One common solution makes use of a filter that adapts to such fluctuations moment-by-moment. Such an adaptive filter typically applies notch filtering within finite windows of time over which fluctuations are expected to be minimal (Mitra and Pesaran, 1999). A potentially serious disadvantage of this approach is spectral leakage introduced by the finite time window: unless the window length is adjusted to an integer of the period of the noise, energy will be smeared into neighboring frequencies, for the reason illustrated in Figure 3. This effect may spread contamination into frequencies where none had previously been. At best, it means that adaptive filtering should be applied separately to each non-harmonic line-noise component with a suitably adjusted window width, a strategy that can work only when the modal frequency of each component does not vary substantially over time. By avoiding spectral leakage, DBT circumvents the need for any such complicated and computationally expensive footwork.

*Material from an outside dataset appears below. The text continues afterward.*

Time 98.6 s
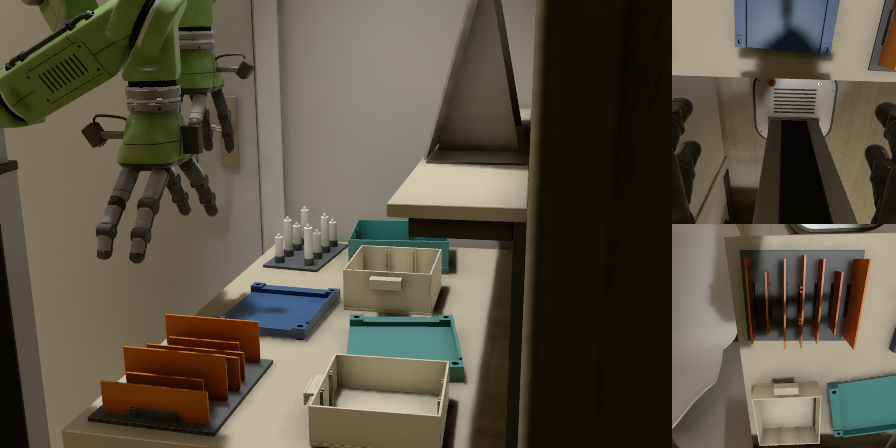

Figure 7 compares the effect of adaptive filtering with DBT and STFT on an artificial test signal. In both cases, filters were obtained by setting a threshold on the magnitude of respective time-frequency coefficients, removing all that exceeded the threshold and then reconstructing the signal with the inverse transform. While the DBT filter results in band-limited smearing of energy within the band of the filtered coefficients, STFT smears across frequency within the corresponding time window. In the latter case, filtering results in amplitude-modulated contamination within neighboring frequency bands, as revealed by a high-pass filter after denoising (Fig. 7C).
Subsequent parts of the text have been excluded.